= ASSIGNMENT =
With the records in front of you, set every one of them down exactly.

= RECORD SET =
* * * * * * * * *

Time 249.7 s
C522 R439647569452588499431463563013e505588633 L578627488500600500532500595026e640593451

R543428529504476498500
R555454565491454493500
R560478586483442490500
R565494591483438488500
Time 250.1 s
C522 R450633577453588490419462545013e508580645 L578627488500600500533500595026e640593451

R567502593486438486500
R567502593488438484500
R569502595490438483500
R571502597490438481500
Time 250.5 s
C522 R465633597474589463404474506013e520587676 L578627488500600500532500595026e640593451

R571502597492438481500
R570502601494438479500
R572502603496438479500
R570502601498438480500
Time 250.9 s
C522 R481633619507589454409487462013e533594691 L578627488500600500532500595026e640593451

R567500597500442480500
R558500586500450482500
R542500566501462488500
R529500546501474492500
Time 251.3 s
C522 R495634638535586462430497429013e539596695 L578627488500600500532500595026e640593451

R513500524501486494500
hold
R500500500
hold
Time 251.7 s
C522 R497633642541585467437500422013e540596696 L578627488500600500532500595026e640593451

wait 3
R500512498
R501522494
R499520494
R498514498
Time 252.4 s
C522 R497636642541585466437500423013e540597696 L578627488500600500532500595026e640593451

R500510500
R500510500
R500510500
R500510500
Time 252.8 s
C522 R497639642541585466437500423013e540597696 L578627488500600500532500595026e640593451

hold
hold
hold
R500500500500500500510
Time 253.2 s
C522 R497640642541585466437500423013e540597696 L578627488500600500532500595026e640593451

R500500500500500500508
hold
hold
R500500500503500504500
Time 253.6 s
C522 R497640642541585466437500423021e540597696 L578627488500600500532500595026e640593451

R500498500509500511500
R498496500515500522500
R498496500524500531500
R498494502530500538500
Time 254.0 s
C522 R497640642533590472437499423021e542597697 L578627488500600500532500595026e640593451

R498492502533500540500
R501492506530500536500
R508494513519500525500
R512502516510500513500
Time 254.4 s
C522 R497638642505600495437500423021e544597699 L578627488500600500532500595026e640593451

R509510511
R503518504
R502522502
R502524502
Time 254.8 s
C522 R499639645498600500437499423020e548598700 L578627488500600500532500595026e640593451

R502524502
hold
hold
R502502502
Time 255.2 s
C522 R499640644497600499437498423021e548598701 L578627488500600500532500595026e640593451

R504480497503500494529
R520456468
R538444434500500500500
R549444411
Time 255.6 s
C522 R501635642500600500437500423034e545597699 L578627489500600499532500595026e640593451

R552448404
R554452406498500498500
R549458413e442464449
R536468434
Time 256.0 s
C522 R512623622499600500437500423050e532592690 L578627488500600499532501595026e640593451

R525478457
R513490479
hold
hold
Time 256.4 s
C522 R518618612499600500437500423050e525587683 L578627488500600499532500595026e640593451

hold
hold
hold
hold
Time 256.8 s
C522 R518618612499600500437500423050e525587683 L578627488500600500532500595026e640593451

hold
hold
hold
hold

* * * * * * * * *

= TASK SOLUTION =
Time 249.7 s
C522 R439647569452588499431463563013e505588633 L578627488500600500532500595026e640593451

R543428529504476498500
R555454565491454493500
R560478586483442490500
R565494591483438488500
Time 250.1 s
C522 R450633577453588490419462545013e508580645 L578627488500600500533500595026e640593451

R567502593486438486500
R567502593488438484500
R569502595490438483500
R571502597490438481500
Time 250.5 s
C522 R465633597474589463404474506013e520587676 L578627488500600500532500595026e640593451

R571502597492438481500
R570502601494438479500
R572502603496438479500
R570502601498438480500
Time 250.9 s
C522 R481633619507589454409487462013e533594691 L578627488500600500532500595026e640593451

R567500597500442480500
R558500586500450482500
R542500566501462488500
R529500546501474492500
Time 251.3 s
C522 R495634638535586462430497429013e539596695 L578627488500600500532500595026e640593451

R513500524501486494500
hold
R500500500
hold
Time 251.7 s
C522 R497633642541585467437500422013e540596696 L578627488500600500532500595026e640593451

wait 3
R500512498
R501522494
R499520494
R498514498
Time 252.4 s
C522 R497636642541585466437500423013e540597696 L578627488500600500532500595026e640593451

R500510500
R500510500
R500510500
R500510500
Time 252.8 s
C522 R497639642541585466437500423013e540597696 L578627488500600500532500595026e640593451

hold
hold
hold
R500500500500500500510
Time 253.2 s
C522 R497640642541585466437500423013e540597696 L578627488500600500532500595026e640593451

R500500500500500500508
hold
hold
R500500500503500504500
Time 253.6 s
C522 R497640642541585466437500423021e540597696 L578627488500600500532500595026e640593451

R500498500509500511500
R498496500515500522500
R498496500524500531500
R498494502530500538500
Time 254.0 s
C522 R497640642533590472437499423021e542597697 L578627488500600500532500595026e640593451

R498492502533500540500
R501492506530500536500
R508494513519500525500
R512502516510500513500
Time 254.4 s
C522 R497638642505600495437500423021e544597699 L578627488500600500532500595026e640593451

R509510511
R503518504
R502522502
R502524502
Time 254.8 s
C522 R499639645498600500437499423020e548598700 L578627488500600500532500595026e640593451

R502524502
hold
hold
R502502502
Time 255.2 s
C522 R499640644497600499437498423021e548598701 L578627488500600500532500595026e640593451

R504480497503500494529
R520456468
R538444434500500500500
R549444411
Time 255.6 s
C522 R501635642500600500437500423034e545597699 L578627489500600499532500595026e640593451

R552448404
R554452406498500498500
R549458413e442464449
R536468434
Time 256.0 s
C522 R512623622499600500437500423050e532592690 L578627488500600499532501595026e640593451

R525478457
R513490479
hold
hold
Time 256.4 s
C522 R518618612499600500437500423050e525587683 L578627488500600499532500595026e640593451

hold
hold
hold
hold
Time 256.8 s
C522 R518618612499600500437500423050e525587683 L578627488500600500532500595026e640593451

hold
hold
hold
hold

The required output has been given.